Friday, September 9, 2016

Last of the big game hunters



I'm slowly learning to be at peace with the mosquitos. I never thought this would happen, but it is possible to get used to their omnipresence. They are everywhere. They are everywhere. They are a fact of life. My window has no screens, but it's also hot, so it's a choice of either closing the windows and slowly baking yourself in your stuffy oven of a room or opening the windows for the occasional breeze and an invitation to the mosquitos to the open blood bar that is your body.

But you learn to come to terms with it. They still bite you, sure, but you tell yourself that you'll get used to it. And hey, the nurse said that the Zika virus is generally asymptomatic. So maybe it's a matter of drawing up a special store of Korean endurance and meditation, and being at one with the situation. First being merely mindful of the pests, and then acceptance.

At least that's what I thought. Then one night, there was a mosquito in my mosquito net.

pretending that my mosquito net is a blanket fort
Let me set the stage for you. I woke up in the morning to the usual sound of my neighbourhood. Kids singing, playing, and occasionally quarreling in the yard. A car alarm somewhere off in the distance, uselessly beeping the sounds that resembled an old modem while nobody cared. The odd mash-up mix of different neighbours blasting different music from their houses, soca, old school 90s hipop, and one neighbour that clearly loves Metallica (it can't be easy being the lone metal head in your Caribbean neighbourhood). Also, I'm pretty sure, from the sounds of it, one neighbour seems to be raising roosters? Roosters that fight? Cockfights? When neighbourhood houses are as close in proximity to each other as they are here, you get in interesting glimpse into their inner lives.


Here in my mosquito net, my body felt like it was buzzing. So itchy all over. I opened an eye and taking one look at my arm, saw that it was covered in welts. So was my legs. And my back. And pretty much anywhere that wasn't covered, and since I don't sleep with a blanket in this weather, there hadn't been much of my body that had been covered. So, so, so itchy. How did this happen? Opening the other eye, I saw a stretch of my mosquito net flapping in the breeze. It had come untucked from my mattress in the middle of the night, and the evil skeeter had seen an opportunity to get in. Damn.

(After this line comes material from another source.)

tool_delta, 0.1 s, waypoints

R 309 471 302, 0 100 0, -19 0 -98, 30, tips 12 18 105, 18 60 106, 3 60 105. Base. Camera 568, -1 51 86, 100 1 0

I could hear the bastard mosquito buzzing above my head, probably drunk after a gluttonous night of drinking my blood. How could one guy cause so much damage? I looked down at my stomach, which also had bites, and thought about how I was going to spend the day stretching a shirt over it, trying not to scratch it.  I looked like I had some kind of disease.

You evil bastard, I thought.  I am going to kill you.

Suddenly I was crouching on my bed, posed with my hands ready like a stereotypical martial arts fighter in the kind of kung fu movies that the Wu Tang Clan likes to rap about. The mosquito skitted around my head. It was not lethargic at all, despite having pretty much drained my body dry. It rested momentarily on the netting by my face, and I stabbed my hand forward. Miss! It jumped up and easily dodged my swat, zipping past my ear, where I could practically hear its maniacal laugh.

Fuelled by the soundtrack of barstool prophets in my head, I took another frantic jab. And another. And another. Miss! Miss! Miss! It's actually not that easy to catch a mosquito when you only have the loose fabric of mosquito netting to slap it against. Also, not all of us have the sharpskills of the old man in the Karate Kid and can catch flies with chopsticks.


A surprisingly large proportion of my life in the Caribbean is spent under this mosquito net
Finally the mosquito settled down between a fold in the netting, perhaps exhausted by my relentless pursuit, and I came up with the innovative strategy of rubbing the fold of the netting together. Crunch, crunch, crunch, went the mosquito's body...well, not actually, but I envisioned hearing and feeling it as I crushed its body apart. My blood oozed out of the mosquito's body, staining the mosquito net that I am supposed to return to my employer once I come back to Canada. I felt as triumphant as a hunter.

Then I saw another mosquito.

Eventually I had caught them all, and learned a valuable lesson in mosquito nettery: Always tuck your net in securely. Always.


My mosquito net mattress was a fortress of skeeter-free sanctuary once again. Now, time to face the heat.